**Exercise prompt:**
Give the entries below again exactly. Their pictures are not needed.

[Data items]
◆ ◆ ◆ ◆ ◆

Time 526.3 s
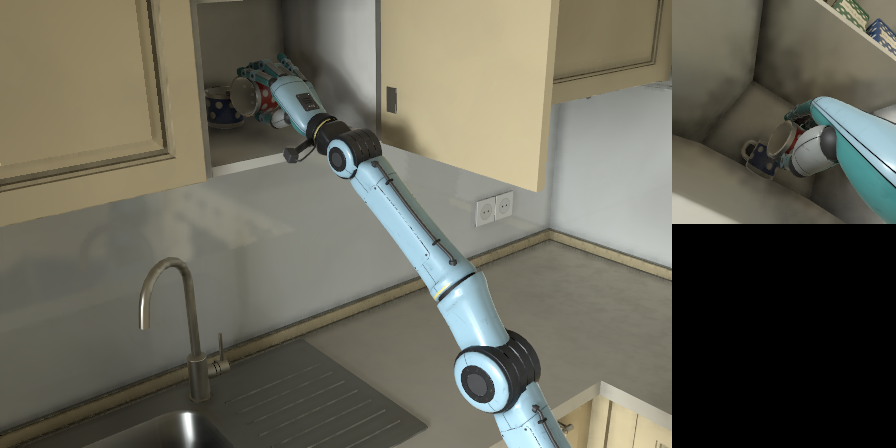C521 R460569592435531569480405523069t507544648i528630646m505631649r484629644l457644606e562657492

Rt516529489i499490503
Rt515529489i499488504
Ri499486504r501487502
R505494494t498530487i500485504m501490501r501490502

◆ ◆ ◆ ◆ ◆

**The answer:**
Time 526.3 s
C521 R460569592435531569480405523069t507544648i528630646m505631649r484629644l457644606e562657492

Rt516529489i499490503
Rt515529489i499488504
Ri499486504r501487502
R505494494t498530487i500485504m501490501r501490502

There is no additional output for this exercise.